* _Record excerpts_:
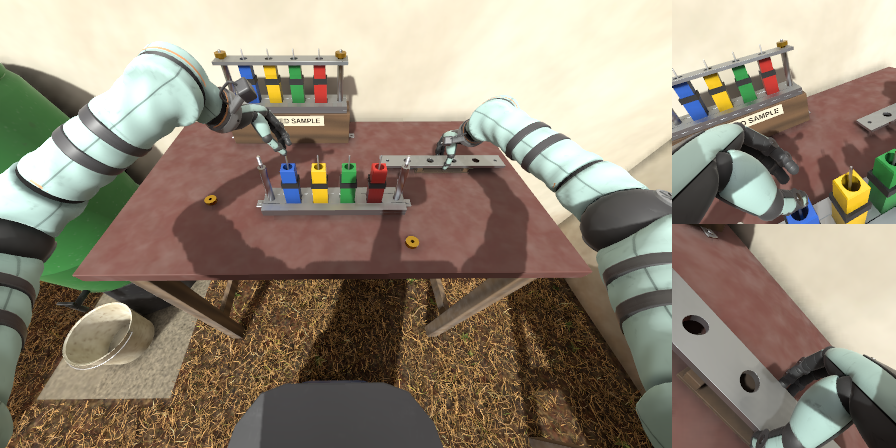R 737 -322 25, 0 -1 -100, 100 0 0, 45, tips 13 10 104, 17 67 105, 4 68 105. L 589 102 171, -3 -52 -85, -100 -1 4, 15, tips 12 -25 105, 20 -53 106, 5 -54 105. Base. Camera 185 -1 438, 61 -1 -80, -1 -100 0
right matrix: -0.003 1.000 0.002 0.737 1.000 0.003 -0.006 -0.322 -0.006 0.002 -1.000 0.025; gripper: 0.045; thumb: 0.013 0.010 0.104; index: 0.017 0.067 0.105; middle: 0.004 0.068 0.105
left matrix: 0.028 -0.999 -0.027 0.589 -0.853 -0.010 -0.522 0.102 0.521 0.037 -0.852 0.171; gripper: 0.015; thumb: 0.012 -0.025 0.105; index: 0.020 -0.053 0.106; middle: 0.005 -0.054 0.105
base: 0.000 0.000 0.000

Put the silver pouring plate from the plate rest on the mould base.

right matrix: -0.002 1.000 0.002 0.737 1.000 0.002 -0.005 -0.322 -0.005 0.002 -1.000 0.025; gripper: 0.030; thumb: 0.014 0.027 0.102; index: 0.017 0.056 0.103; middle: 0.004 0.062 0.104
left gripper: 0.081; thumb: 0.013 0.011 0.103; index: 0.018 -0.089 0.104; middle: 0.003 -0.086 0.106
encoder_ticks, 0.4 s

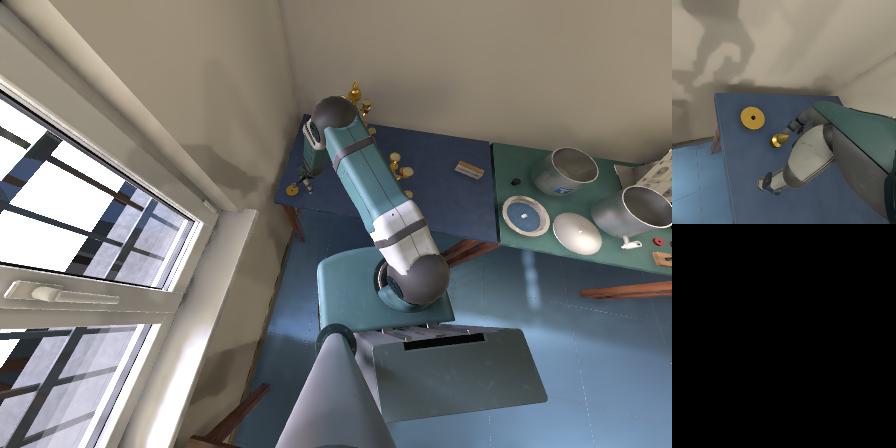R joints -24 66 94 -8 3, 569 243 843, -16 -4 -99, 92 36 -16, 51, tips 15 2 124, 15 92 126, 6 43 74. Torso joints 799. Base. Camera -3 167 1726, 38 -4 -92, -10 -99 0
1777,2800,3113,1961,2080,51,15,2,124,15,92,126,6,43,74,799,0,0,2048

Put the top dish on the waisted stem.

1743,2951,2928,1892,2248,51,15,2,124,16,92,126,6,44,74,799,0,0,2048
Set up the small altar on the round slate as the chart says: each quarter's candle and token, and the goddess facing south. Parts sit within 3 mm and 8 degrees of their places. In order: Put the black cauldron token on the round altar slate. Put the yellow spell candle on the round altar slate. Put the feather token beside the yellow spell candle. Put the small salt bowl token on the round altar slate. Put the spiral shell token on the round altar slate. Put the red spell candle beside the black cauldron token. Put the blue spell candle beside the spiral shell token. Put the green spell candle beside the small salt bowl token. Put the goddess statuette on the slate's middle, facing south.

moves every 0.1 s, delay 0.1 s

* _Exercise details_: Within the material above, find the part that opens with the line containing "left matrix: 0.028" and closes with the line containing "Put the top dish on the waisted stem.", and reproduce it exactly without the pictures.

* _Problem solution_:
left matrix: 0.028 -0.999 -0.027 0.589 -0.853 -0.010 -0.522 0.102 0.521 0.037 -0.852 0.171; gripper: 0.015; thumb: 0.012 -0.025 0.105; index: 0.020 -0.053 0.106; middle: 0.005 -0.054 0.105
base: 0.000 0.000 0.000

Put the silver pouring plate from the plate rest on the mould base.

right matrix: -0.002 1.000 0.002 0.737 1.000 0.002 -0.005 -0.322 -0.005 0.002 -1.000 0.025; gripper: 0.030; thumb: 0.014 0.027 0.102; index: 0.017 0.056 0.103; middle: 0.004 0.062 0.104
left gripper: 0.081; thumb: 0.013 0.011 0.103; index: 0.018 -0.089 0.104; middle: 0.003 -0.086 0.106
encoder_ticks, 0.4 s

R joints -24 66 94 -8 3, 569 243 843, -16 -4 -99, 92 36 -16, 51, tips 15 2 124, 15 92 126, 6 43 74. Torso joints 799. Base. Camera -3 167 1726, 38 -4 -92, -10 -99 0
1777,2800,3113,1961,2080,51,15,2,124,15,92,126,6,43,74,799,0,0,2048

Put the top dish on the waisted stem.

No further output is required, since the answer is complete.